やってはいけない「我慢」「信じる」「神頼み」

私は投資情報サイトの掲示板をよく見ます。個人投資家が今何を考えているかが分かるからです。
株価がここまで大きく下がってくると、まず多くの個人投資家は「我慢」をすることになります。なぜなら、買った株の株価が下がり、含み損が日に日に膨らんでいくからです。でも、損切りをすることができないので耐えるしかありません。

さらに株価が下がると、色々なことを「信じる」ようになります。「ここまで下がったのだから日銀は金融緩和をしてくれるはず」「政府は株価対策をしてくれるはず」とか、「こんなに好業績の銘柄が大きく下がったのだから、割安と思う投資家の買いが入って反発するはず」といったようにです。でも、そこには根拠は全くありません。希望的観測にすぎません。

そして最後は「神頼み」です。藁をもすがる思いで、「お願いだからこれ以上下がらないで」と念じます。しかし、強く念じれば株価が反発するのなら楽なものです。

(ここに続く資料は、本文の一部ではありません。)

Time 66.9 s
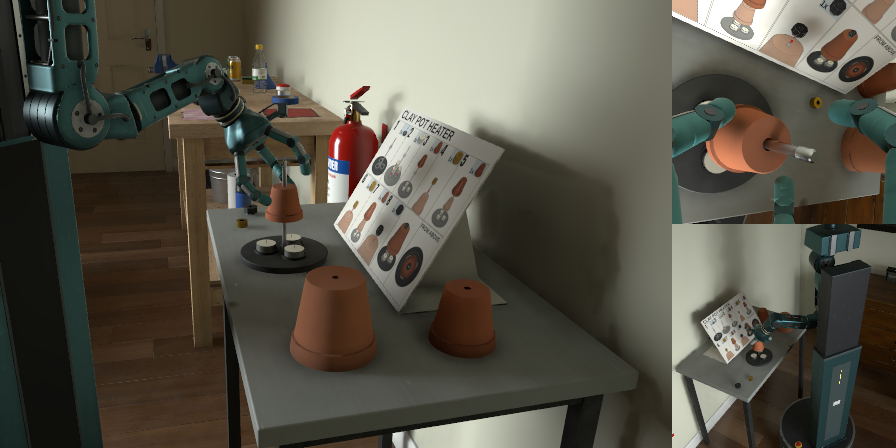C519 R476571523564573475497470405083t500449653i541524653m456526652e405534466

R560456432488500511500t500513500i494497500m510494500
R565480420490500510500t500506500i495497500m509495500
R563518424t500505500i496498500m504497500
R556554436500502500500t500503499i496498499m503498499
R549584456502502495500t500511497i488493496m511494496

でも、皆さんが勝ち組投資家になりたいのなら、この3つは厳禁です。
長期分散投資を推奨する専門家は、「株価が大きく下がっても我慢しなさい」とアドバイスしますが、それで株式投資を苦痛に感じてしまうようであれば、それはとても悲しいことです。私は大きなストレスをかかえて投資をするべきではないと思います。

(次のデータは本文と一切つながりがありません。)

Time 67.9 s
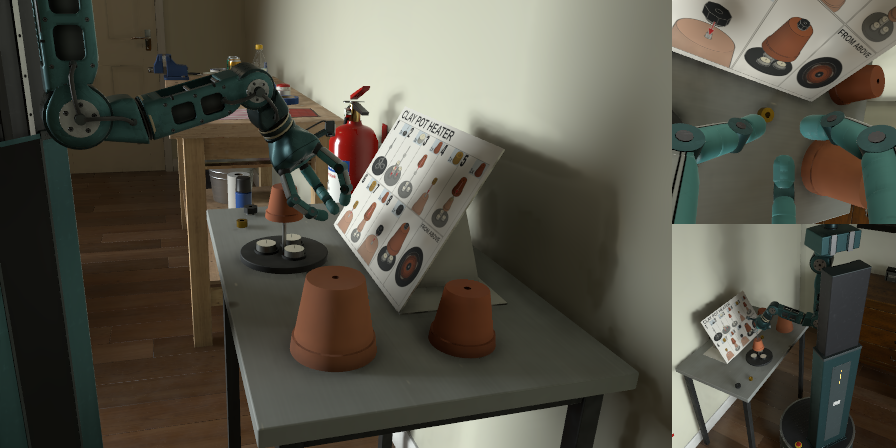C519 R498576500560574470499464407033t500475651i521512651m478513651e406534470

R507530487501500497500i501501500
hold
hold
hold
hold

では、我慢したり信じたり神頼みをする前に何かできることはなかったのでしょうか。もちろんあります。それは株価が下降トレンドになったら保有株を売却してキャッシュの比率を高めることです。
個人投資家は相場を動かせません。なすがままです。でも、株を買ったり売ったりすることは自らの意思でできます。相場環境に応じて、株式とキャッシュの比率を変動させることでリスクコントロールを行うことこそが最も重要なのです。
そしてその際にはどうしても損切りが必要です。損切りはできない、という方も多いでしょうが、私に言わせれば、多額の含み損が膨らんだ株をかかえて身動きが取れなくなる方が損切りよりも100倍苦痛です。損切りさえできれば、やがて来るチャンスに乗るだけの資金を確保できますから、それだけで勝ち組の仲間に入ったようなものです。これ以上含み損をかかえてつらい思いをしたくなければ、損切りについて真剣に考えてみてください。